6 de enero
Una brillante alfombra de estrellas colgaba sobre nosotros.
—Creía que en Nueva York no había estrellas —dijo Damon en voz baja, estirando el cuello hacia atrás para poder abarcarlas todas con la mirada—. Al menos, no celestes.
Contemplé el cielo.
—Durante las últimas dos semanas en la Costa Este apenas si se ha producido contaminación, y el frío también ayuda.
Era la primera vez que subía al tejado desde que empezó todo, y el denso campo de estrellas que nos dio la bienvenida en cuanto abrimos la puerta de la azotea fue impresionante. El que aquella noche no hubiera luna también contribuía —era el inicio de la luna nueva en el ciclo mensual—, pero aun así, eran la clase de estrellas que hasta entonces yo solo había visto en el campo bien lejos de la ciudad.
Daba la sensación de que los dioses, expulsados de Nueva York hacía mucho tiempo, hubieran vuelto para atisbar desde lo alto de sus perchas celestiales y regocijarse mientras veían cómo Gotham se debatía allí abajo.
—¿Estás seguro de que quieres hacerlo esta noche? —preguntó Damon.
Bajé la mirada hacia la negrura entre los edificios.
—Es la noche perfecta para hacerlo. Y de todos modos no tenemos elección, ¿verdad?

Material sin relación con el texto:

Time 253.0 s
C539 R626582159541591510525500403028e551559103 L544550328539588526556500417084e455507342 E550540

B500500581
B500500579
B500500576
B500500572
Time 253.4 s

Pensar en los dioses me trajo a la mente recuerdos de mis días de la escuela dominical. Había sido la noche de la Epifanía, la noche en que los Reyes Magos, los tres hombres sabios de la leyenda, siguieron las estrellas para llevar sus ofrendas al Niño Jesús. Esta noche nosotros utilizaríamos nuestra propia magia para encontrar un tesoro, y yo esperaba que las estrellas, y los dioses, nos trataran con benevolencia.

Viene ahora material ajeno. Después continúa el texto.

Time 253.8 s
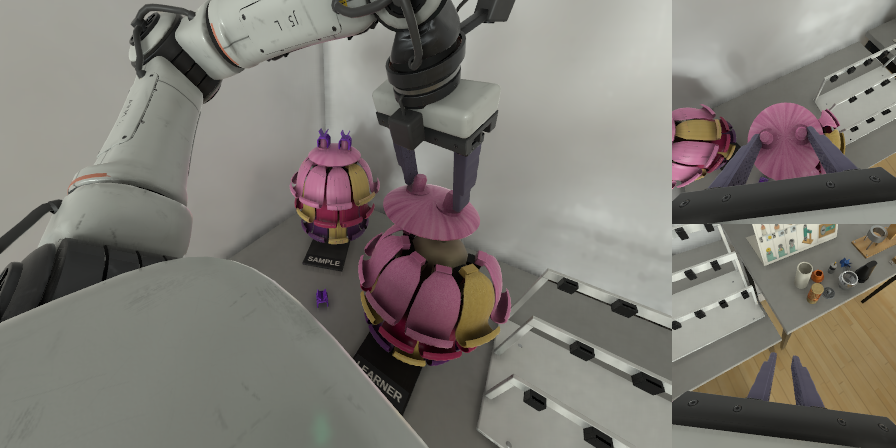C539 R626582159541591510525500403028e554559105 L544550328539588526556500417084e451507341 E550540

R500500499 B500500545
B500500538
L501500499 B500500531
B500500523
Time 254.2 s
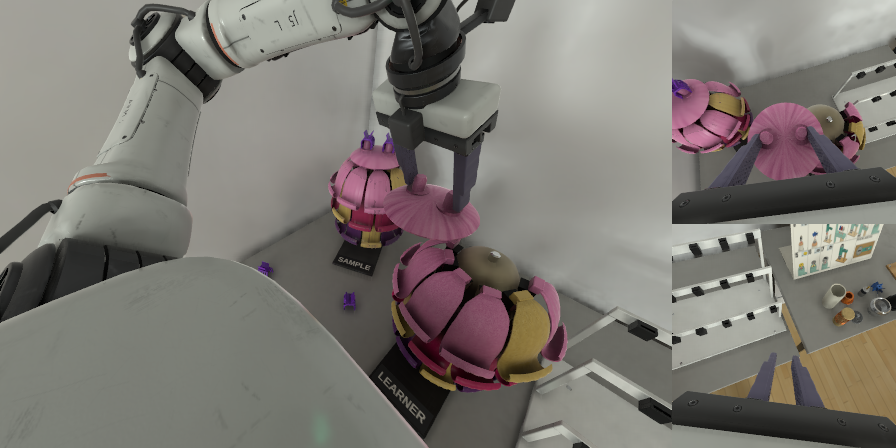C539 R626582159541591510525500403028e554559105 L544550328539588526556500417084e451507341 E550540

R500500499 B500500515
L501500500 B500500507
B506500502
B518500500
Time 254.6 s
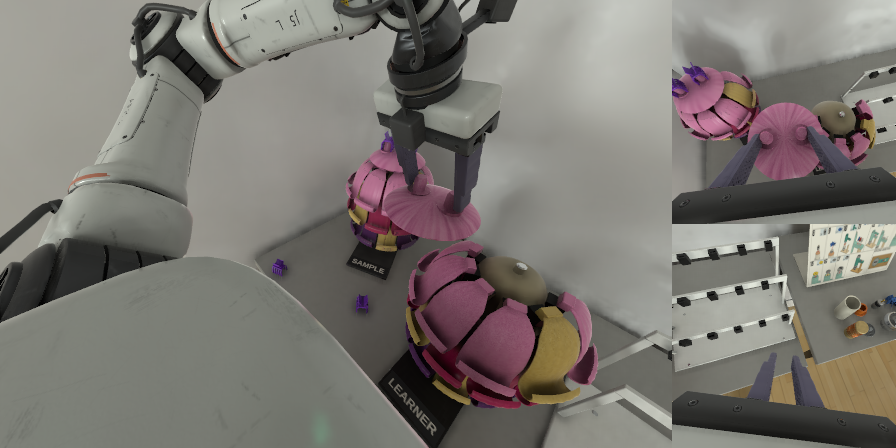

—¿Eres un hombre sabio, Damon?
—Inteligente, decididamente sí, sabio, no estoy tan seguro.
Estremeciéndome, me subí la cremallera de mi cazadora hasta dejármela bien ceñida en torno al cuello. Irena y Aleksandr habían rascado casi toda la nieve del tejado para que pudiéramos derretirla convirtiéndola en agua potable, porque bajar un cubo a lo largo de un tramo de escalones resultaba más fácil que subirlo seis pisos. La temperatura había vuelto a descender por debajo del punto de congelación. El viento empezó a soplar con fuerza, removiendo la nieve, y fuimos hacia el murete que había al final del tejado en busca de alguna protección.
—Pues esta noche necesito un hombre sabio.
Damon me miró y rio.
—Entonces sabio soy.
Estudié el vacío de Nueva York debajo de mí.

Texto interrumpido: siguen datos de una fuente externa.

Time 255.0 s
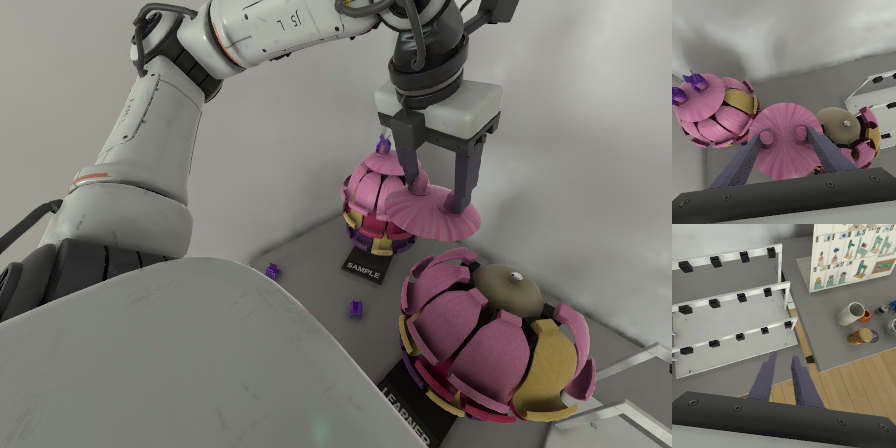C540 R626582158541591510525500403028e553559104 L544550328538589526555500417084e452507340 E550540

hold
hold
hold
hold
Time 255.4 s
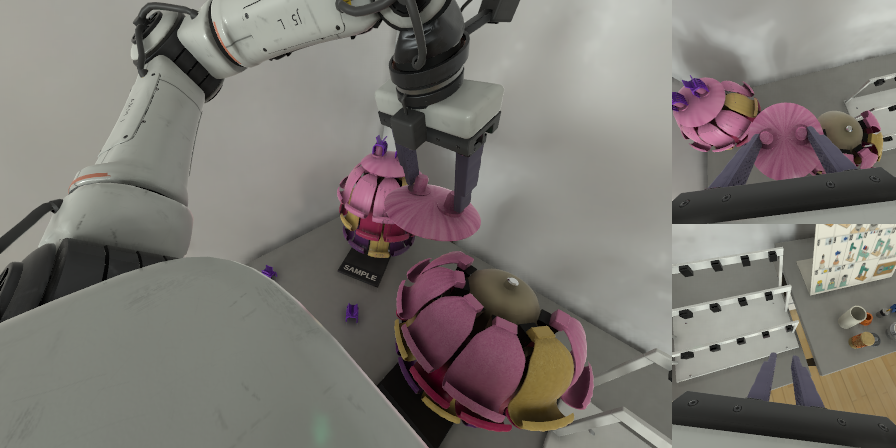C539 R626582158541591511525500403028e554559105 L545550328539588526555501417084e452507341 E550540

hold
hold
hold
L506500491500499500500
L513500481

—No hay luces en ninguna parte —murmuré para mí. Desde este ángulo, la única evidencia de que existía una ciudad alrededor de nosotros eran los retazos de oscuridad donde las estrellas quedaban ocultas por edificios cercanos.
En el pequeño charco de luz movediza de su linterna frontal, Damon se instaló en el banco contra el murete y empezó a hacer cosas con mi móvil, enchufándolo a mis gafas de realidad aumentada. Cuando la empresa de tecnología me las había mandado, antes de que todo aquello empezara, pensé que podía usarlas para divertirme; por lo visto podía ser que nos salvaran la vida.
Me senté en la barandilla junto a él, acurrucado para defenderme del frío, y contemplé la oscuridad, imaginando a los millones de personas que había ahí fuera a nuestro alrededor.
—¿Sabes qué impulsó el siglo XX y puso los cimientos del mundo tal como lo conocemos?
Damon seguía absorto en el móvil.
—¿El dinero?
—Bueno, sí. Eso y la luz artificial.
Sin luz eléctrica, los humanos eran animalitos asustados que corrían a refugiarse en sus madrigueras al caer la noche. La oscuridad traía consigo los monstruos de nuestra imaginación colectiva primordial, las criaturas de debajo de la cama, todas las cuales desaparecían con el movimiento de un interruptor y el cálido resplandor de una bombilla incandescente. Las ciudades modernas estaban repletas de estructuras enormes e impresionantes, pero, sin electricidad, ¿quién querría habitar los interiores de aquellas cavernas que construíamos?
—¿Sabías que fue la luz lo que convirtió en un titán a Rockefeller?
Como emprendedor, siempre me había fascinado la forma en que empezaron los hombres de negocios famosos.
—¿No fue el petróleo?
Damon se había puesto las gafas de realidad aumentada y movía la cabeza de un lado a otro, sin dejar de maldecir en voz baja. Algo no funcionaba.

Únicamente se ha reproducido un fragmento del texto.